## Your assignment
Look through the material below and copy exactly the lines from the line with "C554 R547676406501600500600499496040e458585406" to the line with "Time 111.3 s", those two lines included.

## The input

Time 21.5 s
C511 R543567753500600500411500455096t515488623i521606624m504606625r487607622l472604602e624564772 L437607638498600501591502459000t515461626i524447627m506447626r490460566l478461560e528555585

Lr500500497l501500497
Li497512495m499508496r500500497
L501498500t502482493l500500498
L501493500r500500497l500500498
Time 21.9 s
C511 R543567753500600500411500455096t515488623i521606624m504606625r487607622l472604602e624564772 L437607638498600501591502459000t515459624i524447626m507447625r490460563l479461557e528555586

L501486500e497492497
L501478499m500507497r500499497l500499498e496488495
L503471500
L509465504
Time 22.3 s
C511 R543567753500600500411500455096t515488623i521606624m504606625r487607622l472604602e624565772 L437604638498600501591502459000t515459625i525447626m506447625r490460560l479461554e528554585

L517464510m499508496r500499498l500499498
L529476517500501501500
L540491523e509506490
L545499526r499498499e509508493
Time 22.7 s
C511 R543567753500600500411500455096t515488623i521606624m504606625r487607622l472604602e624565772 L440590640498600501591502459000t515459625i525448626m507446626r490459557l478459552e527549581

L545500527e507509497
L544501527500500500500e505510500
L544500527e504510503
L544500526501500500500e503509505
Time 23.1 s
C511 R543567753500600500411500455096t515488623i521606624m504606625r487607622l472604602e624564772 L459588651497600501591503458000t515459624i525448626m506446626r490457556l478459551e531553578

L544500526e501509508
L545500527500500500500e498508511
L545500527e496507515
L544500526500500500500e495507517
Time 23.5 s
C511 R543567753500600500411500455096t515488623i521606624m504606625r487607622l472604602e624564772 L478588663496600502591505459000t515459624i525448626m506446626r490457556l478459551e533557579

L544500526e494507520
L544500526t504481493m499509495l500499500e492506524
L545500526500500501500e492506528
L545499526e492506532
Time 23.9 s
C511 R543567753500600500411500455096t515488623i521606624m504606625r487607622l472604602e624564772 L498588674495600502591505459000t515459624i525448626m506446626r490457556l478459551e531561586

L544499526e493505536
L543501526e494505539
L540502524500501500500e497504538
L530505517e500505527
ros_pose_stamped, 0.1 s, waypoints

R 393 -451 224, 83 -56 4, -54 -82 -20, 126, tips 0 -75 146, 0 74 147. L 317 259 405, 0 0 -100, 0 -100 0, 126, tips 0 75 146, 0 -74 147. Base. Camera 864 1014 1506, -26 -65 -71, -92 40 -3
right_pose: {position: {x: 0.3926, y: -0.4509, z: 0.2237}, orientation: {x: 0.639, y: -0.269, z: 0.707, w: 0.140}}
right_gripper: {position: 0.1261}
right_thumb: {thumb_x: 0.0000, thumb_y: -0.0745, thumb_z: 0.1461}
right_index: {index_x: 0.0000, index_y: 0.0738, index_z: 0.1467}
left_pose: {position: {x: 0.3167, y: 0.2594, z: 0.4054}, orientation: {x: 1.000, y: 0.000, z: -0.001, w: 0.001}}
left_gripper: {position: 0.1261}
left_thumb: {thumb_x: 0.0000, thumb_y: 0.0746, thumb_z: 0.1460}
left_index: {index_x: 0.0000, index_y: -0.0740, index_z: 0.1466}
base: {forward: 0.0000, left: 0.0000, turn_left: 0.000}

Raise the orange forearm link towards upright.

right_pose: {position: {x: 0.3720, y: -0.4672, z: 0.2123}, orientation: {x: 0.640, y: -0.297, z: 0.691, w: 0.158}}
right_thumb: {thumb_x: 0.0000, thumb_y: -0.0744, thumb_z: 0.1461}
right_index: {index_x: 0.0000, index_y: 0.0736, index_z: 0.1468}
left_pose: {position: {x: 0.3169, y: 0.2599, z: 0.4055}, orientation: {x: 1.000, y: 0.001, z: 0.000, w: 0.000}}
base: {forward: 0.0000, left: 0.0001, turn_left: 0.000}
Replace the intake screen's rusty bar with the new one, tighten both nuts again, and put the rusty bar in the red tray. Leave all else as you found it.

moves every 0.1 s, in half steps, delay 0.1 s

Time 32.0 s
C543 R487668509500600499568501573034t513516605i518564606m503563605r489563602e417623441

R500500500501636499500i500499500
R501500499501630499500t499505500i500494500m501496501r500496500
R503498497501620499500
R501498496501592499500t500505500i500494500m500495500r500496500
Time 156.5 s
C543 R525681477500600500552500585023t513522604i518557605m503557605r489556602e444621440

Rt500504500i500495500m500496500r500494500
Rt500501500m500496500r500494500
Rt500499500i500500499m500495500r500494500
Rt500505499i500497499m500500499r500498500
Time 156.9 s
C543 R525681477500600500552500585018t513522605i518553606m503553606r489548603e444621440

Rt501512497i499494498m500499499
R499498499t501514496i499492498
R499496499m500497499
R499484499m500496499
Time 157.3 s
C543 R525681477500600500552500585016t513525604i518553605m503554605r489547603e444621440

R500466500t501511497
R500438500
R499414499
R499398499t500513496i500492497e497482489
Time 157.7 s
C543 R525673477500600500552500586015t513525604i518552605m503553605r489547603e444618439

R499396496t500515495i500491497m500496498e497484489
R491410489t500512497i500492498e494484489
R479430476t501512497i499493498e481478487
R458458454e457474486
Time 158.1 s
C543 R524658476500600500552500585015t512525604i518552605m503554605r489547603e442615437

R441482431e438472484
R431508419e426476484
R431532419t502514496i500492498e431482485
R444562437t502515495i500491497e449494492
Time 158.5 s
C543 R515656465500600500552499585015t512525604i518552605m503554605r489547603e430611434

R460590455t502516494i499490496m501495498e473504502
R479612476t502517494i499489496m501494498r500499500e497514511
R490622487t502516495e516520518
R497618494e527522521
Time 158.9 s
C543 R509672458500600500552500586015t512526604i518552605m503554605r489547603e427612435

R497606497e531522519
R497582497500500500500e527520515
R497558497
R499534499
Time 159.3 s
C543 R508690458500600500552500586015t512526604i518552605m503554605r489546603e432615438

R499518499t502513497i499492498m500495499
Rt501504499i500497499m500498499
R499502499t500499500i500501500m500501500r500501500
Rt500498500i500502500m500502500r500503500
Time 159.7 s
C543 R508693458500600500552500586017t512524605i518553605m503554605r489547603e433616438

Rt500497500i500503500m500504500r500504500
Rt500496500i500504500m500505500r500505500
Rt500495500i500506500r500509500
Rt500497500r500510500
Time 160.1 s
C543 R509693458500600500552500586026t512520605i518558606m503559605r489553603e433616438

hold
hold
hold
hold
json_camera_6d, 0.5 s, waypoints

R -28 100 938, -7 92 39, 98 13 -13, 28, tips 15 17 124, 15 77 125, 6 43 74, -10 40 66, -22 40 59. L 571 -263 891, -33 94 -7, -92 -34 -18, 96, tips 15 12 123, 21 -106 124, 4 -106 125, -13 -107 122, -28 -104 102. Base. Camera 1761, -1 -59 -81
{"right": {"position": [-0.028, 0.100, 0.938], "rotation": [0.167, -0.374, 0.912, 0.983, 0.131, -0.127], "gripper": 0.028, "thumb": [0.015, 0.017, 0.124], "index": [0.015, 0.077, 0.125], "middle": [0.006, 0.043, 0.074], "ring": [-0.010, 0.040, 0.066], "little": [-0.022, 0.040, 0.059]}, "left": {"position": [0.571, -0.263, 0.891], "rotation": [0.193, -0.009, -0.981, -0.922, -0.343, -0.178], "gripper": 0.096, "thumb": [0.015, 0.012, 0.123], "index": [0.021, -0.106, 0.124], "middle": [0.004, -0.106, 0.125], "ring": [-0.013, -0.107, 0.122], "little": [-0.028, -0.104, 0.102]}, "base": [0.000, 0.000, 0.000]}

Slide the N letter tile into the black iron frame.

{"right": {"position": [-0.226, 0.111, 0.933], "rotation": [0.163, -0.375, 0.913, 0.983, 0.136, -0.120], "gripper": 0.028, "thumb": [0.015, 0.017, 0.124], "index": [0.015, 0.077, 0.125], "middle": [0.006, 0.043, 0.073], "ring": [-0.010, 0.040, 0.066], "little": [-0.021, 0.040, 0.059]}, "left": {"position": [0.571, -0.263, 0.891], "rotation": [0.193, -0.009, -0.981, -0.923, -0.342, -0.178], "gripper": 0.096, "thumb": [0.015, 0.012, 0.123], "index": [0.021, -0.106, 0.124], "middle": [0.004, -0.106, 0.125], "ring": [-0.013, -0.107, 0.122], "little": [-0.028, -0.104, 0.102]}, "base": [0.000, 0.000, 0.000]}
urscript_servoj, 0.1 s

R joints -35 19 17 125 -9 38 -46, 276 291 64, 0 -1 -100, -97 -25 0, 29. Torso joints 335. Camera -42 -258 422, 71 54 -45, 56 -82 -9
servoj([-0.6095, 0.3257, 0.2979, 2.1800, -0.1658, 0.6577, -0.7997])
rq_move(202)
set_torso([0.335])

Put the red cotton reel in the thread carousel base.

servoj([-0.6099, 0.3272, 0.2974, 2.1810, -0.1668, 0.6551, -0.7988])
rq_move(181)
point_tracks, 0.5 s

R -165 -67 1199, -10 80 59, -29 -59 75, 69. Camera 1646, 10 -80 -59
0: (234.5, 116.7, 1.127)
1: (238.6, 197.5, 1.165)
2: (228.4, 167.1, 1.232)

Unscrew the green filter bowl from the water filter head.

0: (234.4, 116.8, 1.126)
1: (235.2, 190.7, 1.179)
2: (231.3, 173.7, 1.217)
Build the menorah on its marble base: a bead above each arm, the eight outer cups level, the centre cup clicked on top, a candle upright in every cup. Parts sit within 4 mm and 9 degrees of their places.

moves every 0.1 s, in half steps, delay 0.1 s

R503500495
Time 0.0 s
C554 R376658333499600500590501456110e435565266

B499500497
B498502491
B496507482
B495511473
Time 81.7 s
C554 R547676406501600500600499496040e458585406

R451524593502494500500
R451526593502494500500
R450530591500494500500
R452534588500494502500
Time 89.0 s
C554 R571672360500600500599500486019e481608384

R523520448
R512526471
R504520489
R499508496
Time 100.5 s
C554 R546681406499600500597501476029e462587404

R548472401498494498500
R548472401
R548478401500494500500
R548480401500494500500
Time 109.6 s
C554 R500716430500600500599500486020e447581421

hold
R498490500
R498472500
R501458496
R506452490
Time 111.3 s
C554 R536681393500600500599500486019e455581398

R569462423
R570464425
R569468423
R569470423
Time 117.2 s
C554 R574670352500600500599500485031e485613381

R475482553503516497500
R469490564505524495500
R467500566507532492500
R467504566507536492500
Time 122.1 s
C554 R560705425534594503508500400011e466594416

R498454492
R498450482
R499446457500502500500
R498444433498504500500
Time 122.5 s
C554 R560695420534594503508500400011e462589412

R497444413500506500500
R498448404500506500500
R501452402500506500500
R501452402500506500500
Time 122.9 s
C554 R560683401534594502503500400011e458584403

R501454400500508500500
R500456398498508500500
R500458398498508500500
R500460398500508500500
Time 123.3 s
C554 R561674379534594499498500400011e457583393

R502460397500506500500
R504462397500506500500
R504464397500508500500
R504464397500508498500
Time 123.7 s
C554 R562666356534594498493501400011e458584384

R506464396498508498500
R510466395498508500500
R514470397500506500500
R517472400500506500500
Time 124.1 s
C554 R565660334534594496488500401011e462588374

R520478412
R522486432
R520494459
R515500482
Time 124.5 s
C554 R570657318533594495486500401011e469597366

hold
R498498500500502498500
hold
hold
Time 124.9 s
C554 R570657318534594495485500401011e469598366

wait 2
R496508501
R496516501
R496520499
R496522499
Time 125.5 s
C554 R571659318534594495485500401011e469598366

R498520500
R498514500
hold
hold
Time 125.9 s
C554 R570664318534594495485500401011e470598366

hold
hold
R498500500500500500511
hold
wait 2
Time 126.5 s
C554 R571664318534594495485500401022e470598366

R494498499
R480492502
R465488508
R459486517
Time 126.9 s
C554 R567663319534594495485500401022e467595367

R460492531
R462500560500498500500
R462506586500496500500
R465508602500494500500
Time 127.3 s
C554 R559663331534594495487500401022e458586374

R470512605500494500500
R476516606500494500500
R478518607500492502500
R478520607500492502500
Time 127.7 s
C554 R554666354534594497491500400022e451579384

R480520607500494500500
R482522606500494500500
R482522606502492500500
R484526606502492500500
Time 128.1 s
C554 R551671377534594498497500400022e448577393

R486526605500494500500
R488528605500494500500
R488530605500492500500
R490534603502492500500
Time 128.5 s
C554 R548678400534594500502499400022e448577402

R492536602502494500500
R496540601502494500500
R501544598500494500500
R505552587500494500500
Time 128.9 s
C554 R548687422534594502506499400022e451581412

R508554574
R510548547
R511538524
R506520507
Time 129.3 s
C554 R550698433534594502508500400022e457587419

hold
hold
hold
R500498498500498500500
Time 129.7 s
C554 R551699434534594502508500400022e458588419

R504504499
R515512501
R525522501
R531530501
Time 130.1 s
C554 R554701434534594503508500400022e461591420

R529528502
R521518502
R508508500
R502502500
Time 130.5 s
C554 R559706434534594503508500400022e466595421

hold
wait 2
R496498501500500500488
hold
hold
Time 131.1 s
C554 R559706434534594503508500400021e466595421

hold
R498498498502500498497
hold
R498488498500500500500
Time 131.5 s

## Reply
C554 R547676406501600500600499496040e458585406

R451524593502494500500
R451526593502494500500
R450530591500494500500
R452534588500494502500
Time 89.0 s
C554 R571672360500600500599500486019e481608384

R523520448
R512526471
R504520489
R499508496
Time 100.5 s
C554 R546681406499600500597501476029e462587404

R548472401498494498500
R548472401
R548478401500494500500
R548480401500494500500
Time 109.6 s
C554 R500716430500600500599500486020e447581421

hold
R498490500
R498472500
R501458496
R506452490
Time 111.3 s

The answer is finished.